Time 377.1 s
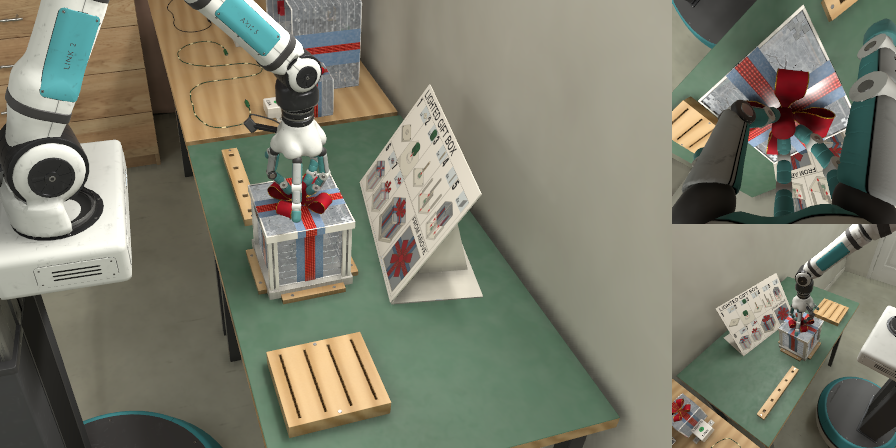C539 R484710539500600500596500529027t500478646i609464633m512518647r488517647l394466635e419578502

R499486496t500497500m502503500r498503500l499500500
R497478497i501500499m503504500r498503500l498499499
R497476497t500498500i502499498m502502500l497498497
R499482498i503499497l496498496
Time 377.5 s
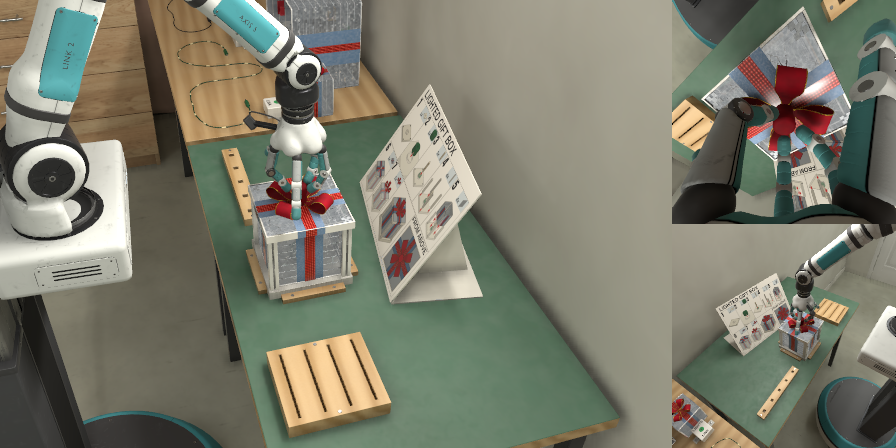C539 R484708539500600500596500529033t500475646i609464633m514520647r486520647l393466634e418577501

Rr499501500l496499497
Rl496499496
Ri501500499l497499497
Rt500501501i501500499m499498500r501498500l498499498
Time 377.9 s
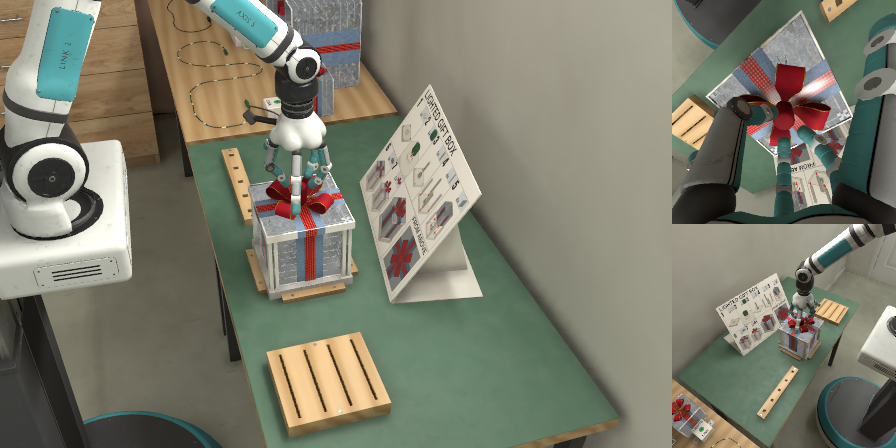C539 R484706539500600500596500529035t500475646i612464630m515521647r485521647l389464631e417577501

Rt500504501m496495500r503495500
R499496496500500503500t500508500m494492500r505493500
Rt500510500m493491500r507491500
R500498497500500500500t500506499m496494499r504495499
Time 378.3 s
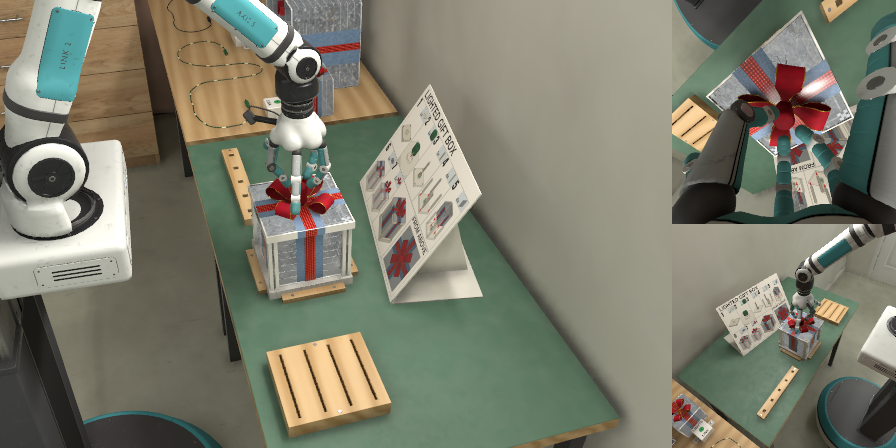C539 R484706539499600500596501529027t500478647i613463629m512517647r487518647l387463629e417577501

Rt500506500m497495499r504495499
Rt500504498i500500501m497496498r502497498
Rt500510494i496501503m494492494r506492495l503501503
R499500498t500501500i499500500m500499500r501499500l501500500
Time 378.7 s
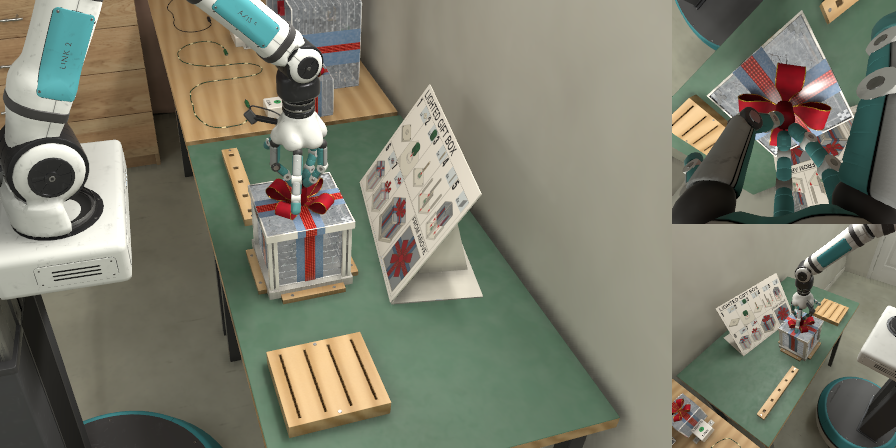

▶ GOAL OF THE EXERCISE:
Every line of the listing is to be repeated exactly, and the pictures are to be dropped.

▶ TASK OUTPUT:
Time 377.1 s
C539 R484710539500600500596500529027t500478646i609464633m512518647r488517647l394466635e419578502

R499486496t500497500m502503500r498503500l499500500
R497478497i501500499m503504500r498503500l498499499
R497476497t500498500i502499498m502502500l497498497
R499482498i503499497l496498496
Time 377.5 s
C539 R484708539500600500596500529033t500475646i609464633m514520647r486520647l393466634e418577501

Rr499501500l496499497
Rl496499496
Ri501500499l497499497
Rt500501501i501500499m499498500r501498500l498499498
Time 377.9 s
C539 R484706539500600500596500529035t500475646i612464630m515521647r485521647l389464631e417577501

Rt500504501m496495500r503495500
R499496496500500503500t500508500m494492500r505493500
Rt500510500m493491500r507491500
R500498497500500500500t500506499m496494499r504495499
Time 378.3 s
C539 R484706539499600500596501529027t500478647i613463629m512517647r487518647l387463629e417577501

Rt500506500m497495499r504495499
Rt500504498i500500501m497496498r502497498
Rt500510494i496501503m494492494r506492495l503501503
R499500498t500501500i499500500m500499500r501499500l501500500
Time 378.7 s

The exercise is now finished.